An analysis of the configurations to be modifiable by a user is under assessment. The exposed port for accessing the API will be one of the available options, as well as the needed configurations for having execution rights over the involved K8s API endpoints.

1.2.6.9. Developer guide

Will be determined after the release of the enabler.

1.2.6.10. Version control and release

1.0

1.2.6.11. License

Copyright 2023 Raúl Reinosa Simón (Universitat Politècnica de València)

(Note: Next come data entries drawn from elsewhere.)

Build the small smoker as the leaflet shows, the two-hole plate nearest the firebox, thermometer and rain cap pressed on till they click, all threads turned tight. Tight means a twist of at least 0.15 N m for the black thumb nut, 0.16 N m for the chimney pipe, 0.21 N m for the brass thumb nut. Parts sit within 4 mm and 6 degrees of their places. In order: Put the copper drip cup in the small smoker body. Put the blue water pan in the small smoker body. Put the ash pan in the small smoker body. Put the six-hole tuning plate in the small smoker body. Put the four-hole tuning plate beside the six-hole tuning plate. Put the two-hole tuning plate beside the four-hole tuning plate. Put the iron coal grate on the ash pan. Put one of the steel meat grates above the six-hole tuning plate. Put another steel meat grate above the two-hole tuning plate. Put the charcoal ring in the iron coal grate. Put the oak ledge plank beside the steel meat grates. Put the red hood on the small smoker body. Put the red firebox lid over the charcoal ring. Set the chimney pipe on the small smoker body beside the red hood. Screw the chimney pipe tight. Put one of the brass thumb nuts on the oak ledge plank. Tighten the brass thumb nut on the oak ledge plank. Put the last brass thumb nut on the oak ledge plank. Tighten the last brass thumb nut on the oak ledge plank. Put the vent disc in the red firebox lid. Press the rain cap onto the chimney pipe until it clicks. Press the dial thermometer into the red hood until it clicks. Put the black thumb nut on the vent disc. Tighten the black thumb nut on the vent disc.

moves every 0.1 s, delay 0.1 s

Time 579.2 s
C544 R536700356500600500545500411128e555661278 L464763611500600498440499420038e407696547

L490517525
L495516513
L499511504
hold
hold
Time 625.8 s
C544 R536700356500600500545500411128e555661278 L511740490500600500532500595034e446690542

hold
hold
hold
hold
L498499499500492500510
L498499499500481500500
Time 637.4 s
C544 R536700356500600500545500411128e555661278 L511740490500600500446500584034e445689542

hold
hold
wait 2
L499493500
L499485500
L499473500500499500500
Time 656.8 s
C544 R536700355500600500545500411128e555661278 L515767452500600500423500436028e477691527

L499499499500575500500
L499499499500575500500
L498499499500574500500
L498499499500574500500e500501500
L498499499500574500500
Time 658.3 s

Licensed under the Apache License, Version 2.0 (the “License”); you may not use this file except in compliance with the License. You may obtain a copy of the License at

http://www.apache.org/licenses/LICENSE-2.0

Unless required by applicable law or agreed to in writing, software distributed under the License is distributed on an “AS IS” BASIS, WITHOUT WARRANTIES OR CONDITIONS OF ANY KIND, either express or implied. See the License for the specific language governing permissions and limitations under the License.

1.2.6.12. Notice (dependencies)

Although it can be deployed standalone, this enabler does not have any sense without having WAN acceleration enablers deployed in the clusters to manage (as hubs or as edge nodes).